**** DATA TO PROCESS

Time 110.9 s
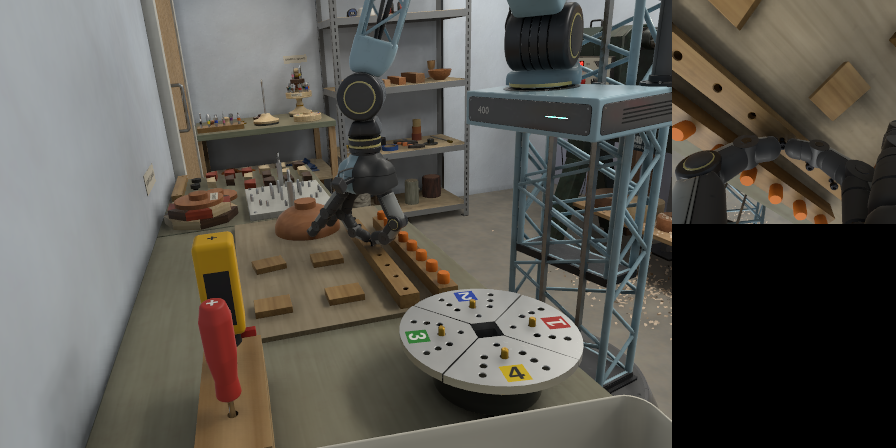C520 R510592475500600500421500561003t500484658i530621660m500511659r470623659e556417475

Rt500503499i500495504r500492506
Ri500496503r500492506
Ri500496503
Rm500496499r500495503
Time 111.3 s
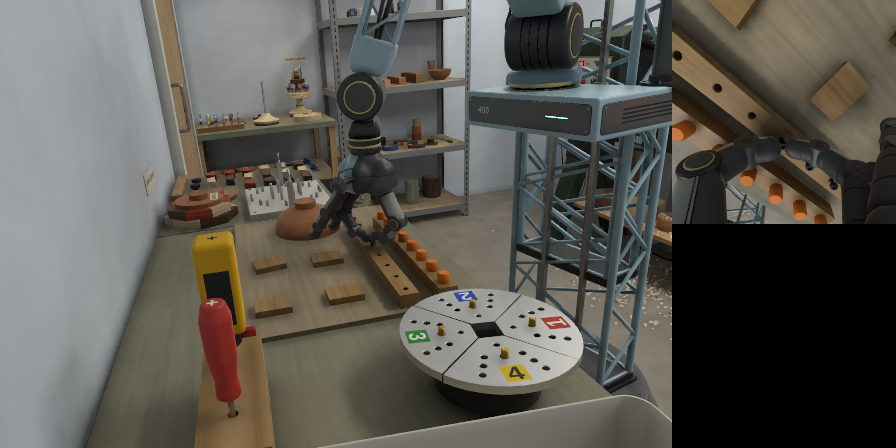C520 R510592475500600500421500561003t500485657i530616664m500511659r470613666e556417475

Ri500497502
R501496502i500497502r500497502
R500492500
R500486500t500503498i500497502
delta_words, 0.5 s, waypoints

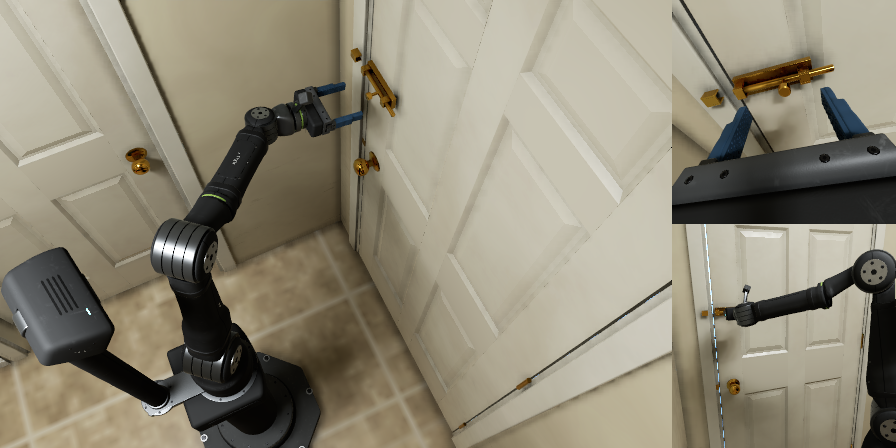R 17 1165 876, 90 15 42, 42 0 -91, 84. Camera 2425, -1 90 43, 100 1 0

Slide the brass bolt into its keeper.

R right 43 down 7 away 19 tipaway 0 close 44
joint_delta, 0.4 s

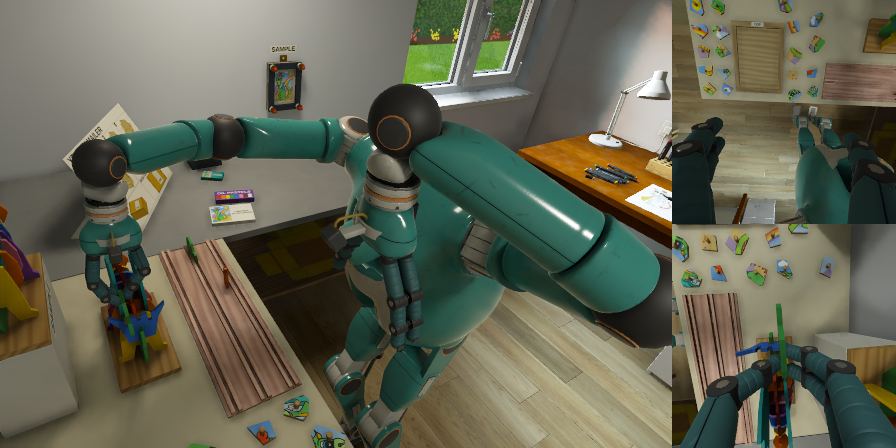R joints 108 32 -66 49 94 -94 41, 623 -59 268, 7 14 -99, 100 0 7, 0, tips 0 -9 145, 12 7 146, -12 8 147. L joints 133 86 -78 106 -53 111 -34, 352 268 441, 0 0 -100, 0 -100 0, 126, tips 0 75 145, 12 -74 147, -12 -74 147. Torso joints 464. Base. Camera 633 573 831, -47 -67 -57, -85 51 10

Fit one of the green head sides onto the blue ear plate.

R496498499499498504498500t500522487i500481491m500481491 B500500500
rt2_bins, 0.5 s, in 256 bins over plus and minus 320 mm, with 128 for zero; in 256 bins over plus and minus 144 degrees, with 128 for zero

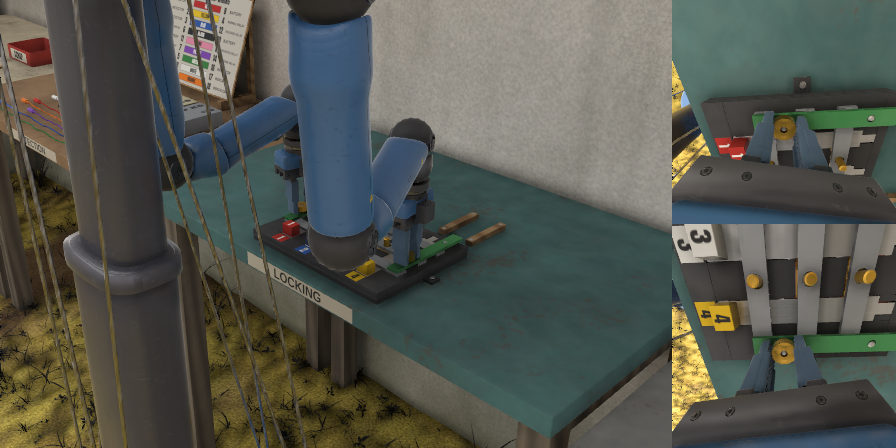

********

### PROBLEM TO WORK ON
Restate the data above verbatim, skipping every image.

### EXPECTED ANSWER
Time 110.9 s
C520 R510592475500600500421500561003t500484658i530621660m500511659r470623659e556417475

Rt500503499i500495504r500492506
Ri500496503r500492506
Ri500496503
Rm500496499r500495503
Time 111.3 s
C520 R510592475500600500421500561003t500485657i530616664m500511659r470613666e556417475

Ri500497502
R501496502i500497502r500497502
R500492500
R500486500t500503498i500497502
delta_words, 0.5 s, waypoints

R 17 1165 876, 90 15 42, 42 0 -91, 84. Camera 2425, -1 90 43, 100 1 0

Slide the brass bolt into its keeper.

R right 43 down 7 away 19 tipaway 0 close 44
joint_delta, 0.4 s

R joints 108 32 -66 49 94 -94 41, 623 -59 268, 7 14 -99, 100 0 7, 0, tips 0 -9 145, 12 7 146, -12 8 147. L joints 133 86 -78 106 -53 111 -34, 352 268 441, 0 0 -100, 0 -100 0, 126, tips 0 75 145, 12 -74 147, -12 -74 147. Torso joints 464. Base. Camera 633 573 831, -47 -67 -57, -85 51 10

Fit one of the green head sides onto the blue ear plate.

R496498499499498504498500t500522487i500481491m500481491 B500500500
rt2_bins, 0.5 s, in 256 bins over plus and minus 320 mm, with 128 for zero; in 256 bins over plus and minus 144 degrees, with 128 for zero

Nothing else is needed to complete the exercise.